A origem de nova informação genética. Parte II

Em post anterior comentei sobre alguns dos mecanismos responsáveis pela introdução de nova “informação genética” nos genomas dos seres vivos, através da criação de novos genes. Na figura abaixo está ilustrado um caminho potencial para o surgimento e diversificação estrutural e funcional de um novo gene, que envolve quatro dos processos discutidos anteriormente: (i) duplicação gênica, (ii) retro-tranposição (através da ação da transcriptase reversa de um retroposon) de um RNA mensageiro codificado por um segundo locus; (iii) embaralhamento exônico (exon shuffling); seguido de (iv) fusão gênica, culminando com a formação de uma novo gene que codifica para uma proteína quimérica.

Chamemos de gene A, o gene duplicado. Após a duplicação, que pode ser provocada por um crossing over desigual, uma das cópias pode sofrer mutações e se transformar em um pseudogene, sendo perdida ao longo do tempo. Pseudogenes, entretanto, podem funcionar como fósseis moleculares e nos ajudar a recriar as etapas de formação de um novo gene. Porém, o ponto importante, é que a função estará protegida, já que existe uma cópia extra. Esta cópia extra pode, por sua vez, pode sofrer uma inserção de um novo segmento de DNA. Neste caso, este segmento é resultado da transcrição reversa (intermediada por um retrotransposon, como o L1, que sintetiza um DNA a partir do transcrito de RNA) de um outro gene, que chamaremos de gene B. Como este transcrito já foi processado e teve seus introns removidos, isto se refletirá no DNA resultante, que possuirá um único grande éxon originado a partir do RNA já processado. Estas “marcas” continuarão no gene novo e, assm, ao compararmos este novo gene com seqüências homólogas, poderemos recriar sua história a partir destes detalhes.

Ao se inserir no genoma, no meio da cópia do gene A, esta sequência de DNA poderá acrescentar um códon de parada precoce, interrompendo parcialmente a cópia do gene A. Assim todo os segmentos posteriores a einserção, no sentido da transcrição pela RNA polimerase, serão perdidos. Assim esta porção se degenerará, em um processo semelhante a “pseugenisação”. Caso este novo gene não tenha se originado há muito tempo, poderemos identificar esta região que seria muito semelhante em seqüência, a região homóloga, do gene A original.

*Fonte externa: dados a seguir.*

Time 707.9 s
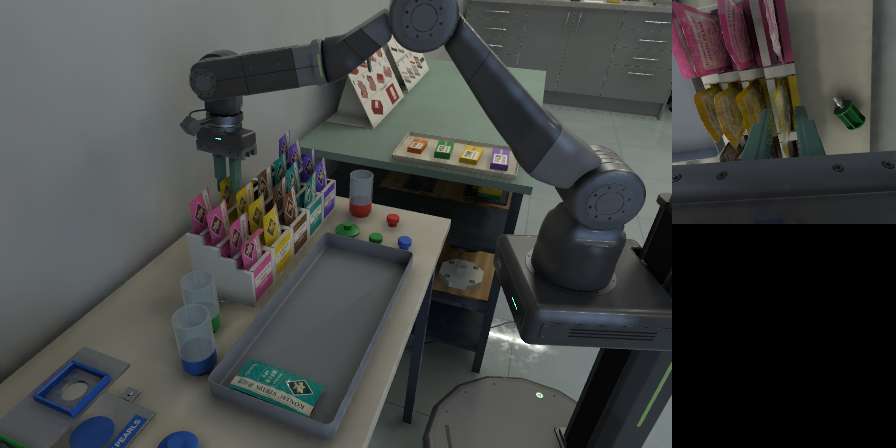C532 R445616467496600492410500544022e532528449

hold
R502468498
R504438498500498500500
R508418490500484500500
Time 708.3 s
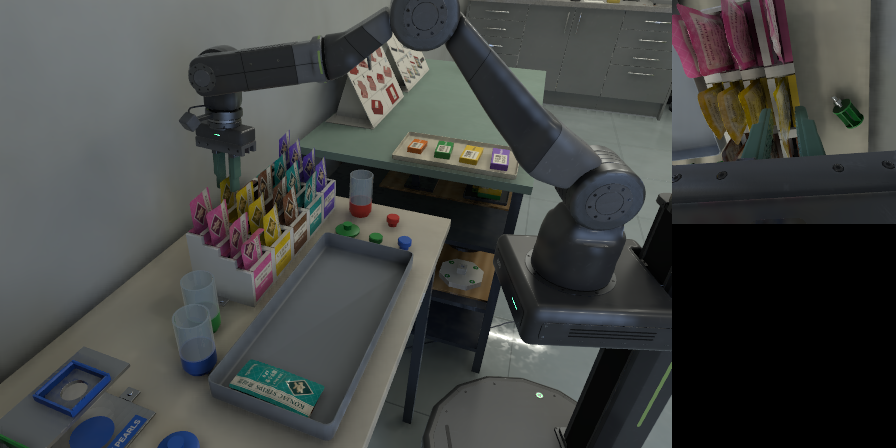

O novo gene produziria uma proteína quimérica, formada a partir da junção de partes dos exons do gene A com o grande éxon resultado do processamento e remoção dos introns do transcrito do gene B. Como cada éxon pode codificar um domínio petídico semi-autônomo, problemas de enovelamento poderiam ser corrigidos posteriormente com mutações compensatórias que estabilizariam termodinamicamente a proteína. Uma função inteiramente nova poderia surgir já que os diferentes domínios combinados poderiam agir sinergisticamente. Como abordado em outro artigo, este processo poderia ser ainda mais facilitado pela redução da população efetiva, o que tornaria a seleção purificadora menos eficaz, aumentando o número de mutações toleráveis. Mesmo problemas de enovelamento que pudessem ter um impacto mais drástico (induzindo doenças degenerativas ligadas a formação de muitas folhas beta, um tipo de estrutura secundária) através da formação de agregados protéicos, como os associados ao mal de Alzheimer, poderiam ser tolerados caso este processo atingisse seu estado crítico apenas após a idade fértil e o auge do período reprodutivo, como ocorre com o próprio mal de Alzheimer e a doença de Parkinson, etc.

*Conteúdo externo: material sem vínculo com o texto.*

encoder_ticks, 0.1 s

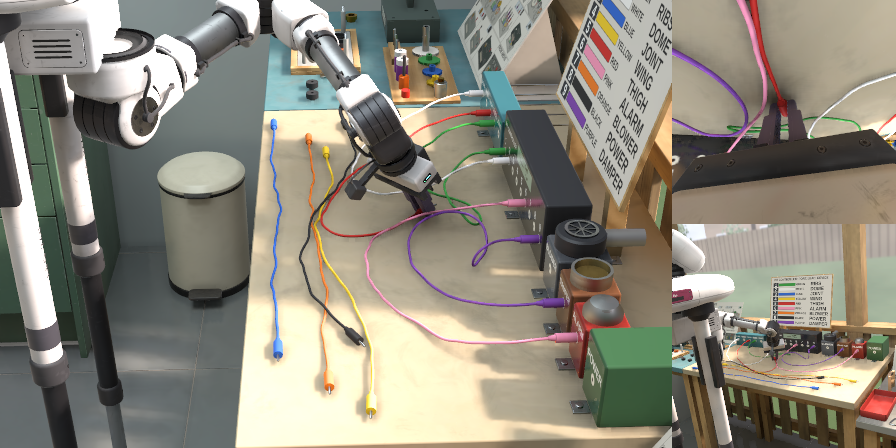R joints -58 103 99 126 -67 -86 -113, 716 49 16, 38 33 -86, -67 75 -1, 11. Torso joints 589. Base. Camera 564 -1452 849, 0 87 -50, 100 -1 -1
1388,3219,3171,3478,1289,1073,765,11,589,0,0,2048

Em um primeiro olhar, todo este modelo pode parecer um pouco forçado, mas certamente é um caminho possível, corroborado por estudos comparativos e pela genética evolutiva de populações moderna, que respalda esta possibilidade. Porém, o mais curioso, é que esta especulação, na realidade, não é uma especulação, mas a descrição da origem do gene Jingwei, a partir da duplicação do gene Yellow-empire e da fusão de uma das cópias, o gene Yande (funcional em outras espécies), com um transcrito reverso do gene Adh, em moscas do gênero Drosophila. Uma ótima descrição do processo pode ser encontrado aqui.

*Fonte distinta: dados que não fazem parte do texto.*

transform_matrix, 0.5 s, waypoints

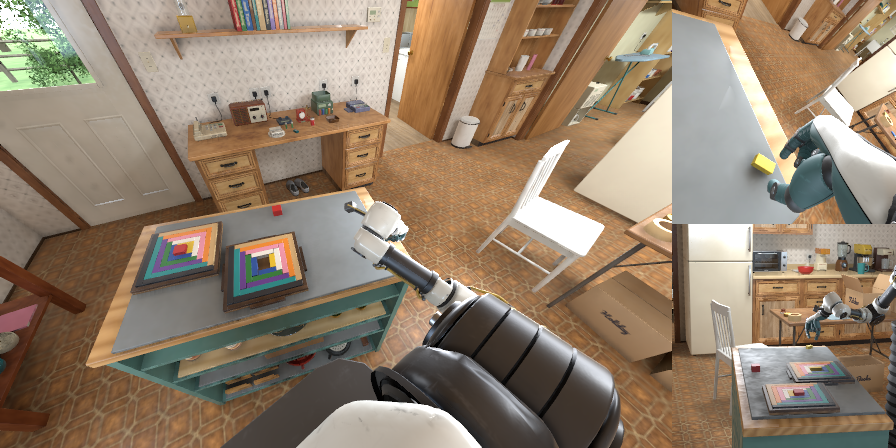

Tudo isso foi possível graças a possibilidade de comparação entre genes homólogos, e das regiões a eles adjacentes, que permitiram re-construir, e desvendar, os processos que deram origem a este novo gene.

O acúmulo de dados genômicos, associado a invetividade dos cientistas (amparados por novos algoritmos, aumento da capacidade computacional, além de novos procedimentos experimentais), nos trará ainda mais surpresas e detalhes sobre a evolução de novos genes e genomas.


Referências:

Wang W, Zhang J, Alvarez C, Llopart A, Long M. The origin of the Jingwei gene and the complex modular structure of its parental gene, yellow emperor, in Drosophila melanogaster. Mol Biol Evol. 2000 Sep;17(9):1294-301. PubMed PMID: 10958846.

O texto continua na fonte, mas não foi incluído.